CLOC -- Count Lines of Code (original) (raw)

Overview
Latest version: 1.72, released 2017-01-14, on Github
SourceForge Project Page
License
Why Use cloc?
Other Counters
Basic Use
Building a Windows Executable
Options
Recognized Languages
How it Works
Advanced Use
Limitations
How to Request Support for Additional Languages
Author
Acknowledgments
Copyright
License

Overview

[Translations: Belarussian,Bulgarian, Russian, Serbo-Croatian, Slovakian Ukrainian]

cloc counts blank lines, comment lines, and physical lines of source code in many programming languages. Given two versions of a code base, cloc can compute differences in blank, comment, and source lines. It is written entirely in Perl with no dependencies outside the standard distribution of Perl v5.6 and higher (code from some external modules is embedded within cloc) and so is quite portable. cloc is known to run on many flavors of Linux, FreeBSD, NetBSD, OpenBSD, Mac OS X, AIX, HP-UX, Solaris, IRIX, z/OS, and Windows. (To run the Perl source version of cloc on Windows one needs ActiveState Perl5.6.1 or higher, Strawberry Perl, Cygwin, or MobaXTerm with the Perl plug-in installed. Alternatively one can use the Windows binary of cloc generated with PAR::Packerto run on Windows computers that have neither Perl nor Cygwin.)

cloc contains code from David Wheeler's SLOCCount, Damian Conway and Abigail's Perl moduleRegexp::Common, Sean M. Burke's Perl moduleWin32::Autoglob, and Tye McQueen's Perl moduleAlgorithm::Diff. Language scale factors were derived from Mayes Consulting, LLC web site http://softwareestimator.com/IndustryData2.htm.

Install via package manager

Depending your operating system, one of these installation methods may work for you:

npm install -g cloc # https://www.npmjs.com/package/cloc sudo apt-get install cloc # Debian, Ubuntu sudo yum install cloc # Red Hat, Fedora sudo pacman -S cloc # Arch sudo pkg install cloc # FreeBSD sudo port install cloc # Mac OS X with MacPorts

Download stable release

The source code, release notes, Windows executable, and Unix package for the current stable release can be found at http://sourceforge.net/projects/cloc/files/cloc/v1.64/.

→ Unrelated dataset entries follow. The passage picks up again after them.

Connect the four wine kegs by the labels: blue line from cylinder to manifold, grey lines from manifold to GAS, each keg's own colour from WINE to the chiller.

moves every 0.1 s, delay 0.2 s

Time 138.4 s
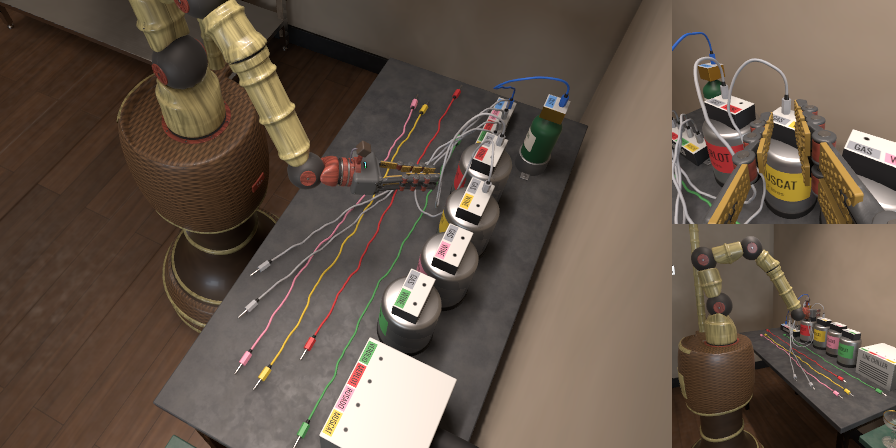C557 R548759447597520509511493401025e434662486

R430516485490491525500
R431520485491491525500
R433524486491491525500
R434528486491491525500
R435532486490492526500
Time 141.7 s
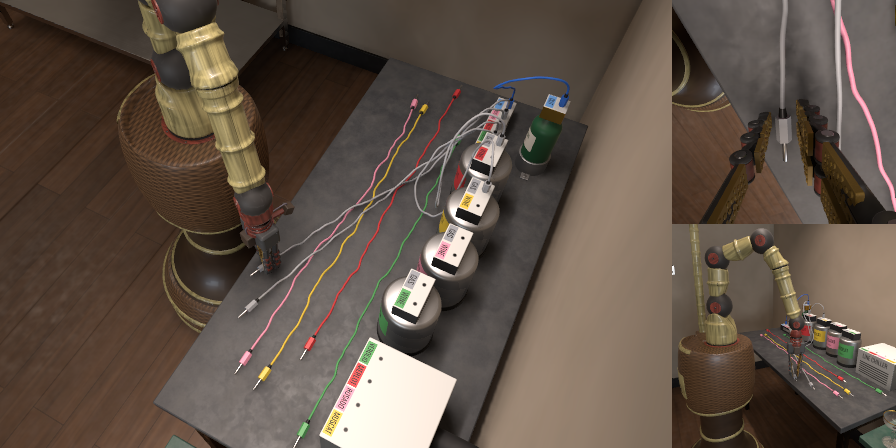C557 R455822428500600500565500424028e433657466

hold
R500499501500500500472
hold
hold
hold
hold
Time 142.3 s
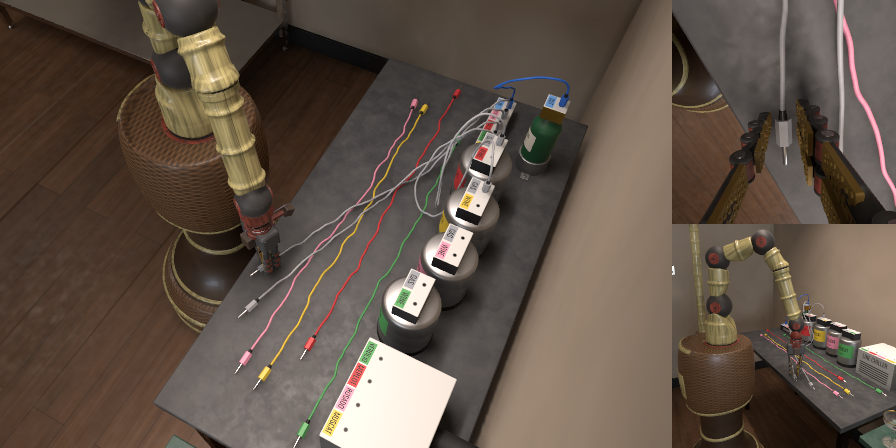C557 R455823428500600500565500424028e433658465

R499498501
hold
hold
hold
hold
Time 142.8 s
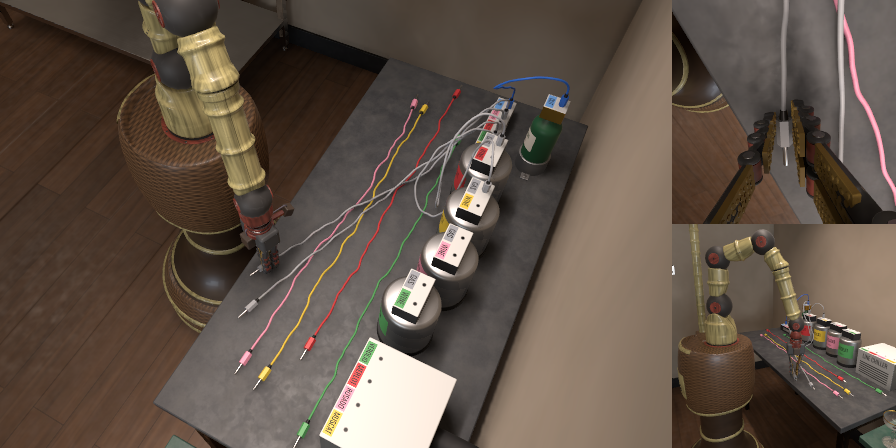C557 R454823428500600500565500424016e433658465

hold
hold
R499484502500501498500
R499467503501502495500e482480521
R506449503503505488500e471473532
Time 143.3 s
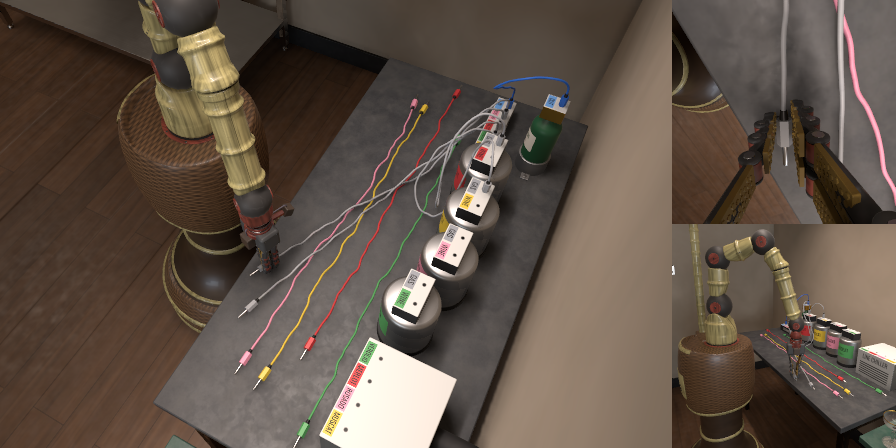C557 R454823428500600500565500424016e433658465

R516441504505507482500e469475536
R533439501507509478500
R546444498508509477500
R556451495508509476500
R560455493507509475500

Download development version

Source code for the latest Subversion commit can be found athttp://sourceforge.net/p/cloc/code/HEAD/tree/trunk/cloc.

License

cloc is licensed under the GNU General Public License, v2, excluding portions which are copied from other sources. Code copied from the Regexp::Common, Win32::Autoglob, and Algorithm::Diff Perl modules is subject to the Artistic License.

Why Use cloc?

cloc has many features that make it easy to use, thorough, extensible, and portable:

Exists as a single, self-contained file that requires minimal installation effort---just download the file and run it.
Can read language comment definitions from a file and thus potentially work with computer languages that do not yet exist.
Allows results from multiple runs to be summed together by language and by project.
Can produce results in a variety of formats: plain text, SQL, XML, YAML, comma separated values.
Can count code within compressed archives (tar balls, Zip files, Java .ear files).
Has numerous troubleshooting options.
Handles file and directory names with spaces and other unusual characters.
Has no dependencies outside the standard Perl distribution.
Runs on Linux, FreeBSD, NetBSD, OpenBSD, Mac OS X, AIX, HP-UX, Solaris, IRIX, and z/OS systems that have Perl 5.6 or higher. The source version runs on Windows with either ActiveState Perl, Strawberry Perl, Cygwin, or MobaXTerm+Perl plugin. Alternatively on Windows one can run the Windows binary which has no dependencies.

Other Counters

If cloc does not suit your needs here are other freely available counters to consider:

Other references:

QSM's directory of code counting tools.
The Wikipedia entry for source code line counts.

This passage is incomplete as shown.